The temptation to pit Gandhi and Bhagat Singh against each other is little more than a dilettantish pastime. For all their differences, Gandhi could criticize Bhagat Singh's violence with a free conscience only because he himself was equally ready to die for the country. Bhagat Singh (as Subhash Bose later, who gave Gandhi the title of Father of the Nation) knew what Gandhi meant to India, and urged youth to join Gandhi's movement. Similarly, despite Gandhi being a man of faith and Bhagat Singh a non-believer (though I read that he began his letters to his uncle with an OM -- a Hindu symbol of auspiciousness), neither one held with religious sectarianism (a la a Jinnah or a Savarkar). Thus in the larger battle, Gandhi and Bhagat Singh must be classed in the same camp -- as against that of the supplicants.
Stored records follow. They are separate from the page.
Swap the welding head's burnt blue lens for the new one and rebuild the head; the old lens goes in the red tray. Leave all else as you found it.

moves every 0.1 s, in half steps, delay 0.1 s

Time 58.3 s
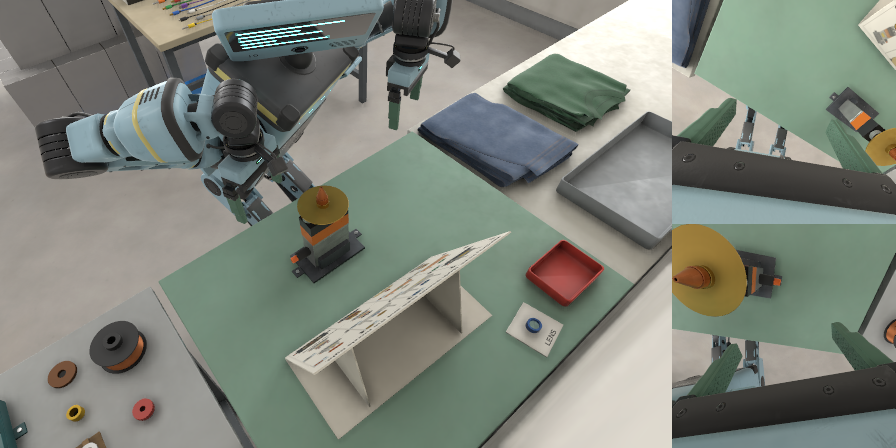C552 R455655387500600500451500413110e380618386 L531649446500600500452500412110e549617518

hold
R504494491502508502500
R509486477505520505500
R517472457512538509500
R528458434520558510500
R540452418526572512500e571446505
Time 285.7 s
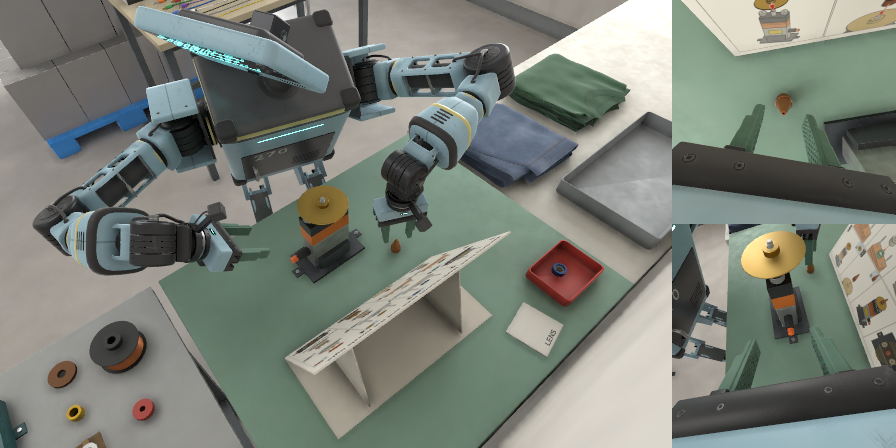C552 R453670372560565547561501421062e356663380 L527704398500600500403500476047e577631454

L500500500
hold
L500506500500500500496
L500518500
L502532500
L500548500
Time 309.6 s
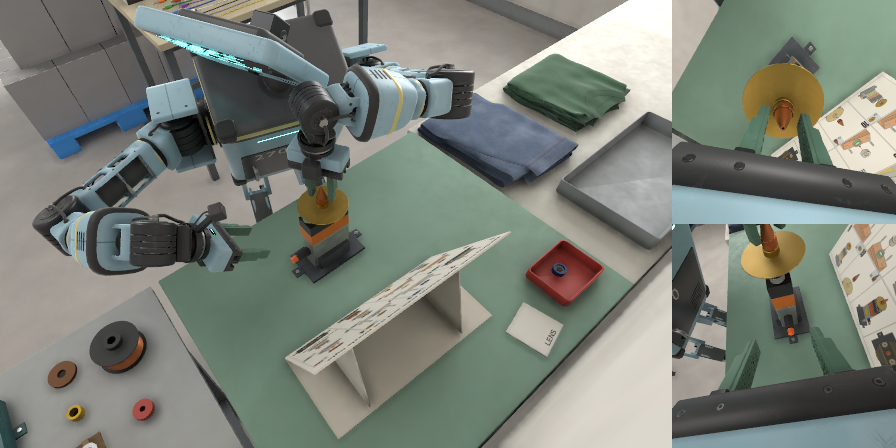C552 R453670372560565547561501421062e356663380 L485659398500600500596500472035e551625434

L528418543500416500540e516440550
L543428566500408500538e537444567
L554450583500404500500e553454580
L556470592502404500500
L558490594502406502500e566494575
The journalist and cartoonist Rajinder Puri, who is highly critical of Gandhi's inability (he hints at reluctance) to save Bhagat Singh from the gallows, relates a wonderful story: At the height of the communal frenzy in India in 1946-47, when the Congress leadership overrode Gandhi's objections and accepted partition, Gandhi remarked, I only wish I had my son by my side. "Who are you talking about? Harilal? Manilal...?" asked someone nearby, echoing the names of Gandhi's sons. "No, No", said Gandhi, shaking his head. "Subhas..."

He was talking about his political children, in this case, Subhas Chandra Bose. But he might just as soon have said 'grandson' and "Bhagat Singh".

Above all, both men were Idealists who could lay claim to these words of the young Karl Marx (written before his own conversion to Materialism): "If we have chosen the position in life in which we can most of all work for mankind, no burdens can bow us down, because they are sacrifices for the benefit of all; then we shall experience no petty, limited, selfish joy, but our happiness will belong to millions, our deeds will live on quietly but perpetually at work, and over our ashes will be shed the hot tears of noble people."

Bibliography:

1. http://www.shahidbhagatsingh.org contains many photographs of Bhagat Singh and his associates, and a number of his writings including his jail journal.

2. Rajinder Puri's critique of Gandhi and the Congress with regard to Bhagat Singh's execution can be found in his book, "Re-discovery of India".